Chap wrote: ↑Thu Apr 28, 2022 11:01 am
Let us try to clarify the situation in relation to the question of gender and transgender identity. We can take it step by step as follows.
A: The initial big picture (but too crude to use nowadays)
At birth it is simple to identify who is a girl and who is a boys. You just look at the genitalia, and it is obvious. If you do a chromosome check, you will find that the girls have two X chromosomes, and the boys have an X and a Y. The girls grow into women, and the boys into men.
B: A developmental complication: (but not really relevant to this thread)

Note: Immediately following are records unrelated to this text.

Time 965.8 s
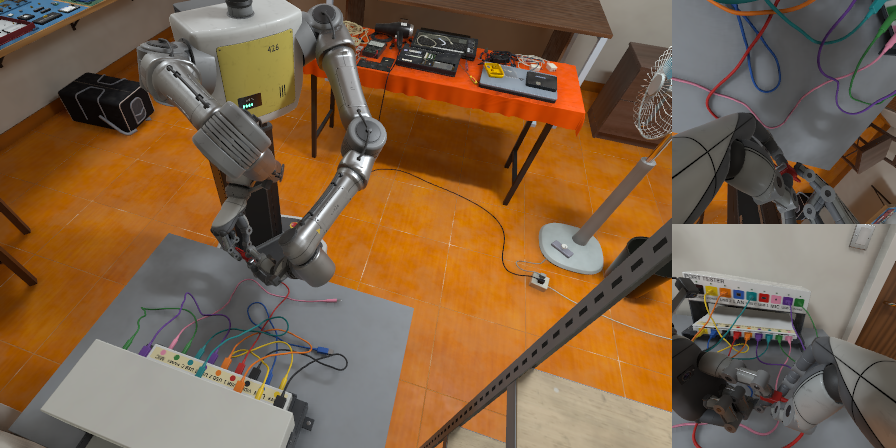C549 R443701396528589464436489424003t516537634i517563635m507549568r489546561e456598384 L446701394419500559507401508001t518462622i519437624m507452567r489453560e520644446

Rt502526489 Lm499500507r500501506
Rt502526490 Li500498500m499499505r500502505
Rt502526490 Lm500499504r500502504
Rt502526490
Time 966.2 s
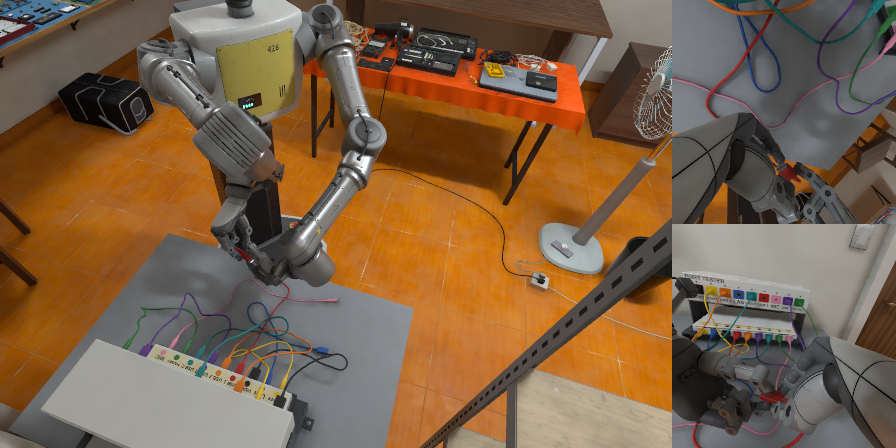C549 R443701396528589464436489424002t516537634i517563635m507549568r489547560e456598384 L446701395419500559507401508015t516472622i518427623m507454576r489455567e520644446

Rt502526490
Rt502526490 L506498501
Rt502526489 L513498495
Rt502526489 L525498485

In about 1% of cases the baby has somewhat abnormal genitalia, but is still clearly a somewhat abnormally developed girl or boy. In 0.1-0.2% of cases, the genitals are abnormal enough to make it difficult to tell:
https://www.childrensmn.org/services/ca ... genitalia/
This is not however very relevant to transgender identity as nowadays discussed.

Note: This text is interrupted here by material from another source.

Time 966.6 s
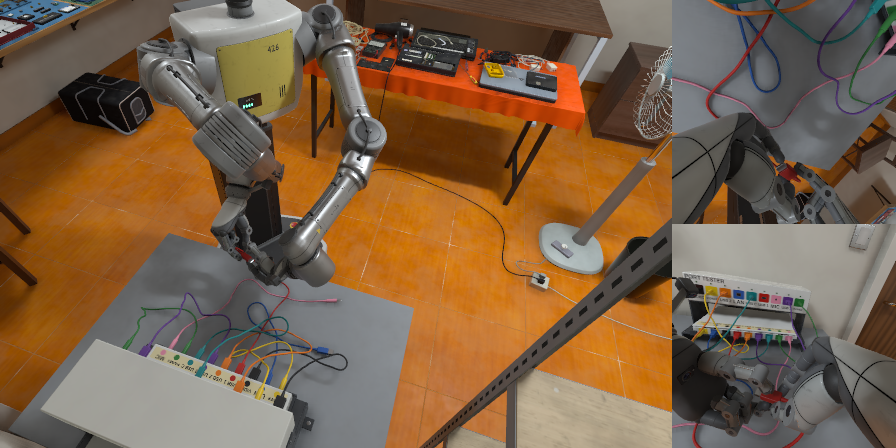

C: Taking account of the transgender issue.
In about 1% of the population, people are born with unambiguous genitals that enable them to be identified as a girl or as a boy, and those genitals match their chromosomes. However, as they grow up, they begin to make it plain by their behaviour or by their explicit statements about themselves that instead of being a girl (as identified at birth and by their normally developing genitalia and chromosomes), they consider themselves to be a boy, or vice versa. In what I have just written, the figure of 1% is deliberately taken from a source with no interest in minimising the data, so we can take it as a realistic maximum:
https://www.stonewall.org.uk/truth-about-trans
D: Finding a more useful terminology to talk about the issue
At this point, we will find it useful to adopt a more precise terminology that will enable us to talk about this issue with less confusion than is usually found in relevant discussions. We distinguish:
(1) Sex: Based on genitalia at birth and XX/XY chromosomes, we can easily classify all but about 1% (see (B) above) of human bodies as female or male. This is a matter of objective medical science.
(2) Gender: This is a social distinction, based on the roles people play in society, how they are recognised by others, and how they think about themselves. We may classify most people as being, in social terms women or men.

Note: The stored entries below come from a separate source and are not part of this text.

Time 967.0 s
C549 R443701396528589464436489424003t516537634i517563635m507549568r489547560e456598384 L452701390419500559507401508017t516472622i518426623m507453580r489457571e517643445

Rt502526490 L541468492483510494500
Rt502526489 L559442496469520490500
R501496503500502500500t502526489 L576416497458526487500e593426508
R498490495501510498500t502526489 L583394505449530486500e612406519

E: Talking about the trans issue:
In all but about 1% of cases (see (C) above), sex and gender correlate: possession of a body with female sex expresses in gender terms as identifying a person as a woman, and male sex expresses as identifying a person as a man. Overwhelmingly, what trans people want from the rest of us amounts to no more than saying:
"I was born with a female body, and my parents called me Mary and dressed me as a girl. However, I passionately wish to be recognised in gender terms as a boy/man, to call myself Mike, and to dress and be treated as a man."
"I was born with a male body, and my parents called me Mike and dressed me as a boy. However, I passionately wish to be recognised in gender terms as a girl/woman, to call myself Mary, and to dress and be treated as a woman."
F: Dealing with transgender people
In the overwhelming majority of cases, the 1% of the population (at most) who wish to live in a gender not usually associated with their birth sex simply want the rest of us to let them live normal lives in their preferred gender. They just ask, in effect, that we should be kind and tolerant, and let them live trouble-free existences, in which (most of the time) we shall not notice that the accountant, store clerk or taxi driver we meet has crossed from one gender to another (i.e. is "transgender"). Overwhelmingly, people being transgender causes the non-transgender 99% of the population no problem at all, and the accommodation needed is no more than (say) providing toilet or changing room accommodation that takes account of their otherwise not troublesome identity. And that is the decent and humane standpoint from which this issue should be approached.
G: Rare cases
Non transgender men are about 50% of the population. The overwhelming majority of violence and sexual assault against women is committed by non-transgender men. A very small proportion of the 1% of the population who are living transgender lives may act so as to be a threat to women, but mathematically the threat they pose is a minimal part of the dangers women face. All the same, it needs to be dealt with in the case of artificial environments such as prisons and women's refuges. But since we do not treat all non transgender men as a threat to society, there is no reason to treat the overwhelming majority of the 1% of people who are transgender as any kind of threat.
Such, at any rate, is the way I see things.